Davalı vekilince; Kıymetli evrakların aksine bir kayıt taşımadıkça yasa gereği emre yazılı senet sayıldığı, bu senetler üzerine ciranta tarafından konulan ciro edilemeyeceği kaydı senedi nama yazılı bir kambiyo senedi haline getirmez ise de keşideci tarafından konulan ciro edilemeyeceği kaydının senedi nama yazılı hale getireceği, takip konusu senette keşideci tarafından açıkça emre yazılı olmadığının ve ciro edilemeyeceği kaydı konulmadığı, senedin kanunen emre yazılı senet olduğu iddiaları ile kararın bozulması talep edilmiştir.

C. Gerekçe

1. Uyuşmazlık ve Hukuki Nitelendirme

Uyuşmazlık, kambiyo senetlerine mahsus haciz yolu ile takipte imzaya itiraz ile nama yazılı senetlerin ciro yolu ile devredilemeyeceği iddiasına dayalı takibin iptali istemine ilişkindir.

2. İlgili Hukuk

6102 sayılı Türk Ticaret Kanununun 654,778 vs maddeleri ile 2004 sayılı İİK hükümleri

3. Değerlendirme

1. Temyiz olunan nihai kararların bozulması 6100 sayılı Kanun’un 371 inci maddesinde yer alan sebeplerden birinin varlığı hâlinde mümkündür.
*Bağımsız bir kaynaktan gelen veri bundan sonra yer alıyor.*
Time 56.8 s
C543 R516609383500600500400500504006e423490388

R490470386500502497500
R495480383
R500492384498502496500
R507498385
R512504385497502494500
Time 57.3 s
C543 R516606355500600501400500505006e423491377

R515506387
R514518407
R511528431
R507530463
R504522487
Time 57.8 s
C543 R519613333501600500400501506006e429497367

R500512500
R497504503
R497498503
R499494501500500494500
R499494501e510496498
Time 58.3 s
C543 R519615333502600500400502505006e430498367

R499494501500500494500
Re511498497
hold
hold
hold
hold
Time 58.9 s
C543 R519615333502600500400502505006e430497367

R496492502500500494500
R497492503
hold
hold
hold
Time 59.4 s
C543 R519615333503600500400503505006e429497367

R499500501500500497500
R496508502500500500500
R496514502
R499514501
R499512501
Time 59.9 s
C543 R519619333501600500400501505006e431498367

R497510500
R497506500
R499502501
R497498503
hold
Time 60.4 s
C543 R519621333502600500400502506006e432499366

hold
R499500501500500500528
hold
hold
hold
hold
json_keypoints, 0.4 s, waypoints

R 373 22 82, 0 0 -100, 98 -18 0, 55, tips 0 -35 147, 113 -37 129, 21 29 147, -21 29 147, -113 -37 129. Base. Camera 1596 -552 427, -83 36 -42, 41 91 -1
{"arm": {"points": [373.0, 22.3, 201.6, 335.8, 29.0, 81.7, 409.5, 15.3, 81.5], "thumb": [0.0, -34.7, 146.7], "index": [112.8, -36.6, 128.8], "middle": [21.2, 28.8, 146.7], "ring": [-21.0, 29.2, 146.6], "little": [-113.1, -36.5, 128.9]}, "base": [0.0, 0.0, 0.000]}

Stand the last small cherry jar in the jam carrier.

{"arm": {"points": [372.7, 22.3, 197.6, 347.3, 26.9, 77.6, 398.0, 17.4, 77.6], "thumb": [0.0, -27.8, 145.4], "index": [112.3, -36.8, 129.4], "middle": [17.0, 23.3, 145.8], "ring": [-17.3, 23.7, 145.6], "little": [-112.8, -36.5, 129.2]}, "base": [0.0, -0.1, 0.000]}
2. Temyizen incelenen İlk Derece Mahkemesi kararının bozmaya uygun olduğu, kararda ve kararın gerekçesinde hukuk kurallarının somut olaya uygulanmasında bir isabetsizlik bulunmadığı, bozmaya uyulmakla karşı taraf yararına kazanılmış hak durumunu oluşturan yönlerin ise yeniden incelenmesine hukukça imkân bulunmadığı anlaşılmakla; temyiz dilekçesinde ileri sürülen nedenler kararın bozulmasını gerektirecek nitelikte görülmemiştir.

VII. KARAR

Açıklanan sebeplerle;

Alacaklı vekilinin yerinde görülmeyen tüm temyiz itirazlarının reddi ile usul ve kanuna uygun olan kararın ONANMASINA,

Alınması gereken 179,90 TL temyiz harcından evvelce alınan harç varsa mahsubu ile eksik harcın temyiz edenden tahsiline,

Dosyanın İlk Derece Mahkemesine, kararın bir örneğinin Bölge Adliye Mahkemesine gönderilmesine,

14.02.2023 tarihinde oybirliğiyle karar verildi.